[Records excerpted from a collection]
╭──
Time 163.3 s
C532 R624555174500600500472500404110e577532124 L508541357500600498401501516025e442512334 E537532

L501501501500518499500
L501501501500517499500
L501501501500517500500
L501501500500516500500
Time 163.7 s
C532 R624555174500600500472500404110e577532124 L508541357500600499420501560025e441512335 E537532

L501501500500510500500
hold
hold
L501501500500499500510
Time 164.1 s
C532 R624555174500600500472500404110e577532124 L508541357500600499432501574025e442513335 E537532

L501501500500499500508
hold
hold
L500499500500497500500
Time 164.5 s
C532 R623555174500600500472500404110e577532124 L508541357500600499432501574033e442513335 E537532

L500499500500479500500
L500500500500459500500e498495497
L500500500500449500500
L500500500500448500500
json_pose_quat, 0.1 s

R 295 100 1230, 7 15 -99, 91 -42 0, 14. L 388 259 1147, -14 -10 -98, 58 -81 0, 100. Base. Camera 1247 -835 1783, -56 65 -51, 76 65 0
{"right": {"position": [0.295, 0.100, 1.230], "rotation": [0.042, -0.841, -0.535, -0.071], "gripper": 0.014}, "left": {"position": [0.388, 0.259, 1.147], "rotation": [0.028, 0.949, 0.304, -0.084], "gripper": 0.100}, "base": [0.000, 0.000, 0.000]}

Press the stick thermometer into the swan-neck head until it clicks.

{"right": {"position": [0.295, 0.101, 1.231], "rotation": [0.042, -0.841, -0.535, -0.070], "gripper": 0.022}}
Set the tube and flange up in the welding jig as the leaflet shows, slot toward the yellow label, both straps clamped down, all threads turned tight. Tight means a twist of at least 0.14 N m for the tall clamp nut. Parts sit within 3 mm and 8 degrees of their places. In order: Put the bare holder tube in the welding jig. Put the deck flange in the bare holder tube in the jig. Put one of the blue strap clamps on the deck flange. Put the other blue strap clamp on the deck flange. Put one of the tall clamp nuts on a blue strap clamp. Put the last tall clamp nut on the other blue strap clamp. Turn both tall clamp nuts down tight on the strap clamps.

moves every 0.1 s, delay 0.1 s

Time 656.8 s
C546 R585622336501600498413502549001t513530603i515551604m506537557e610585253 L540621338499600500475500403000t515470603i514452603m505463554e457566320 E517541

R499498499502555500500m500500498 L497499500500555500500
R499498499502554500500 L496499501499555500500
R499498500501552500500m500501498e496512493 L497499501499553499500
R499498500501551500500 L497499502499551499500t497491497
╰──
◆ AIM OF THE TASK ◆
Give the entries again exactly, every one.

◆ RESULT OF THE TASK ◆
Time 163.3 s
C532 R624555174500600500472500404110e577532124 L508541357500600498401501516025e442512334 E537532

L501501501500518499500
L501501501500517499500
L501501501500517500500
L501501500500516500500
Time 163.7 s
C532 R624555174500600500472500404110e577532124 L508541357500600499420501560025e441512335 E537532

L501501500500510500500
hold
hold
L501501500500499500510
Time 164.1 s
C532 R624555174500600500472500404110e577532124 L508541357500600499432501574025e442513335 E537532

L501501500500499500508
hold
hold
L500499500500497500500
Time 164.5 s
C532 R623555174500600500472500404110e577532124 L508541357500600499432501574033e442513335 E537532

L500499500500479500500
L500500500500459500500e498495497
L500500500500449500500
L500500500500448500500
json_pose_quat, 0.1 s

R 295 100 1230, 7 15 -99, 91 -42 0, 14. L 388 259 1147, -14 -10 -98, 58 -81 0, 100. Base. Camera 1247 -835 1783, -56 65 -51, 76 65 0
{"right": {"position": [0.295, 0.100, 1.230], "rotation": [0.042, -0.841, -0.535, -0.071], "gripper": 0.014}, "left": {"position": [0.388, 0.259, 1.147], "rotation": [0.028, 0.949, 0.304, -0.084], "gripper": 0.100}, "base": [0.000, 0.000, 0.000]}

Press the stick thermometer into the swan-neck head until it clicks.

{"right": {"position": [0.295, 0.101, 1.231], "rotation": [0.042, -0.841, -0.535, -0.070], "gripper": 0.022}}
Set the tube and flange up in the welding jig as the leaflet shows, slot toward the yellow label, both straps clamped down, all threads turned tight. Tight means a twist of at least 0.14 N m for the tall clamp nut. Parts sit within 3 mm and 8 degrees of their places. In order: Put the bare holder tube in the welding jig. Put the deck flange in the bare holder tube in the jig. Put one of the blue strap clamps on the deck flange. Put the other blue strap clamp on the deck flange. Put one of the tall clamp nuts on a blue strap clamp. Put the last tall clamp nut on the other blue strap clamp. Turn both tall clamp nuts down tight on the strap clamps.

moves every 0.1 s, delay 0.1 s

Time 656.8 s
C546 R585622336501600498413502549001t513530603i515551604m506537557e610585253 L540621338499600500475500403000t515470603i514452603m505463554e457566320 E517541

R499498499502555500500m500500498 L497499500500555500500
R499498499502554500500 L496499501499555500500
R499498500501552500500m500501498e496512493 L497499501499553499500
R499498500501551500500 L497499502499551499500t497491497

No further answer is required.